Ghislaine Senée : « Beaucoup de réticences à parler d’écologie au sein du Sénat »

Alors qu’il n’y avait pas de représentant de l’aile gauche au Sénat dans les Yvelines depuis 2017, Ghislaine Senée a fait son entrée au palais du Luxembourg fin septembre. Et l’ancienne maire d’Evecquemont reste convaincue que la question du climat pourra prendre une place importante.

Qu’est-ce qui vous a poussée à vous présenter ?
J’étais à mon troisième mandat pour la région Île-de-France dont deux dans l’opposition. À la fois les Yvelines me manquaient et j’avais cette sensation d’avoir fait le tour des questions, du moins en étant dans l’opposition. Car lorsque nous sommes dans la majorité c’est impossible tant les compétences sont importantes. Quand l’opportunité des sénatoriales s’est présentée, j’ai senti une vraie forme de légitimité à poser ma candidature car j’avais aussi été maire.

Par ailleurs, l’aile gauche n’était plus représentée depuis 2017 dans les Yvelines.
Oui car nous nous étions tous séparés à ce moment-là, aussi bien au sein du PS que chez les écologistes.

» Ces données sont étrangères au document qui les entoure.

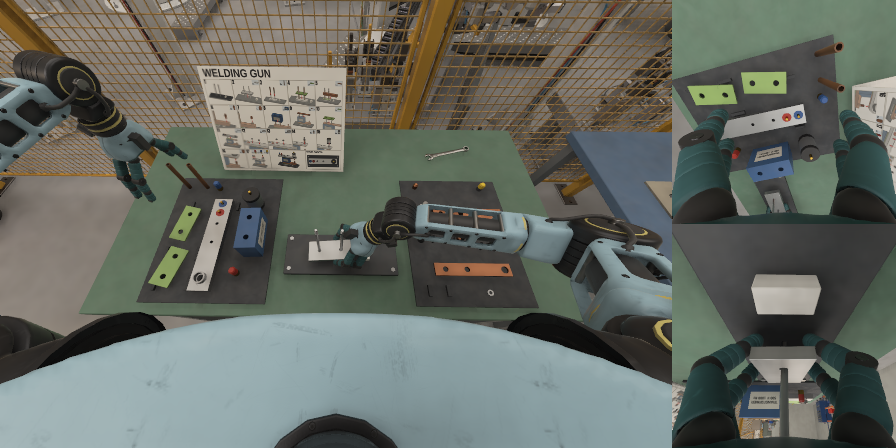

Comme tout le monde pensait que c’était un terrain perdu, j’ai poussé au niveau de mon parti afin de saisir l’opportunité puisque si en 2020 plusieurs villes socialistes ont basculé à droite, nous en avions gagné d’autres. Et si j’ai réussi à être élue, c’est sûrement grâce à un soutien plus large que les élus d’opposition.

Vous avez démissionné de votre poste de conseillère régionale. Pourquoi ce non-cumul ?
C’est tellement dense et exigeant que je ne voulais pas avoir deux postes. Jusqu’en 2020, j’occupais le poste de maire ainsi que celui de conseillère régionale car j’avais besoin de temps pour comprendre comment gérer une commune. Également car c’était mes uniques ressources financières. D’ailleurs, je salue les maires qui gardent une activité professionnelle. À Evecquemont, j’ai un successeur qui est jeune et plutôt que de faire une espèce de micmac à être toujours conseillère municipale, j’ai préféré qu’il prenne ma place.

D’édile de 800 habitants, vous passez à sénatrice. Avez-vous peur de perdre le contact avec vos concitoyens ?
Depuis que j’ai quitté mon poste de maire, j’ai l’impression que les conseillers régionaux – peut-être parce que j’étais dans l’opposition – ont tendance à être oubliés dans le protocole institutionnel. Alors que la population sait ce que représente un sénateur ou une sénatrice alors que conseillère régionale, non, alors que nous nous occupons de sujets de leur vie de tous les jours. Dorénavant j’ai les moyens d’organiser des réunions, des colloques, de faire quelque chose sur le territoire. Je réfléchis pour avoir une permanence dans le but d’être présente pour les élus et les citoyens.

À l’instar de la Région, vous vous retrouvez à nouveau dans un groupe minoritaire. Qu’est-ce que cela vous fait ?
Je suis consciente qu’il y a à l’intérieur du Sénat beaucoup de réticences à parler d’écologie. Par exemple Gérard Larcher est un chasseur… Mais je suis convaincu que le Sénat est le lieu pour traiter l’urgence sociale et écologique, que nous soyons de droite ou de gauche. Il faut essayer de trouver les causes profondes et actionner les leviers afin de répondre à ces urgences. Par ailleurs, au sein du Sénat, même si notre groupe représentait que 2 % sur la dernière mandature, 10 % de leurs amendements sont passés. Donc cela évolue.

Pourtant vous êtes sénatrice dans un Etat condamné pour inaction climatique ?
Le GIEC a déclaré que 2025 serait le point de bascule alors pourquoi construire des centrales nucléaires prêtes dans 20 ans ? Il faut parler de sobriété maintenant afin de trouver des actions et des leviers. Prenons par exemple les subventions pour les pompes à chaleurs, il faut d’abord isoler les habitations avant de les installer. Beaucoup de thématiques sont à étudier, le transport, l’agriculture… Je suis à la commission finance et nous sommes en train d’étudier le projet de loi de politique publique pour la période 2023-2027 et nous sommes encore loin du compte.

Quel contre-pouvoir pourrait-il avoir au Sénat ?
Emmanuel Macron n’ayant pas de majorité pour la réforme des retraites, il utilise beaucoup plus le Sénat pour établir ces lois. Donc si nous, les écologistes, réussissons à faire passer plusieurs ­amendements se sera une victoire.